Let's suppose that you have a huge logfile and would like to quickly extract lines from it that relate to a given small time interval. How would you do it?

Since the lines are ordered by time specification, the fastest way (provided you do not keep indexes of any sort) is to do the old good binary search, doing all necessary housekeeping to account for line boundaries and converting the timestamp from whatever format it is in the logfile to epoch seconds for comparison with the target interval boundaries.

Since you are dealing with Perl here, it would be natural to first look on CPAN for a module which somebody else has already written to do just this.

And of course somebody has. Enter File::SortedSeek by Dr. James Freeman. The module interface is a bit weird, so it pays off to read the documentation carefully.
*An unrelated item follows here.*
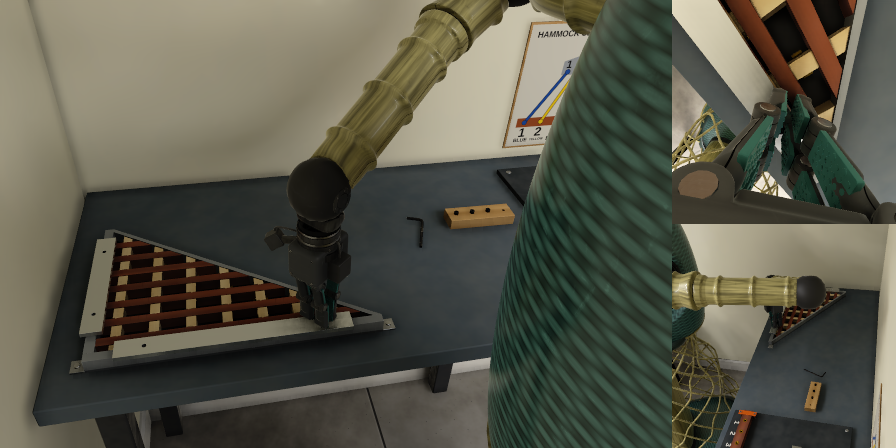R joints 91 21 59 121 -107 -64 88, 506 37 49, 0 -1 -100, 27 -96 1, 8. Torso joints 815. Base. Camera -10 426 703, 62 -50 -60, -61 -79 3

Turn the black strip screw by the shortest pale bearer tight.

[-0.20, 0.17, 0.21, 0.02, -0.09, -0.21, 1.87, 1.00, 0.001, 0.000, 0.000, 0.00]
At any rate, here is a complete program that handles the task, assuming that the timestamp (in pretty much any format) is at the beginning of each line of the logfile:


#! /usr/bin/perl
use strict;
use warnings;
use Getopt::Long;
use File::SortedSeek;
use Time::ParseDate;

my ($from, $to);
usage() unless GetOptions("from=s" => \$from, "to=s" => \$to);
usage() unless @ARGV == 1;
$from = parsedate($from) if $from;
$to   = parsedate($to)   if $to;

my $filename = shift;

open L, "< $filename" or die "unable to open $filename: $!\n";
File::SortedSeek::set_silent(1);

my $end = File::SortedSeek::numeric(*L, $to, \&time2sec)   if $to;
my $beg = File::SortedSeek::numeric(*L, $from, \&time2sec) if $from;
$end ||= 0;  $beg ||= 0;
while (<L>) {
    print;
    $beg += length($_);
    last if $end && $beg > $end;
}

sub usage
{
    print STDERR <<EOF;
usage:
\t$0 --from date-time [--to date-time] filename
\t$0 -f date-time [-t date-time] filename
EOF
    exit 1;
}

sub time2sec
{
    my $line  = shift;
    return undef unless defined $line;
    my $r = parsedate($line, FUZZY => 1);
    $r;
}

Nifty, eh?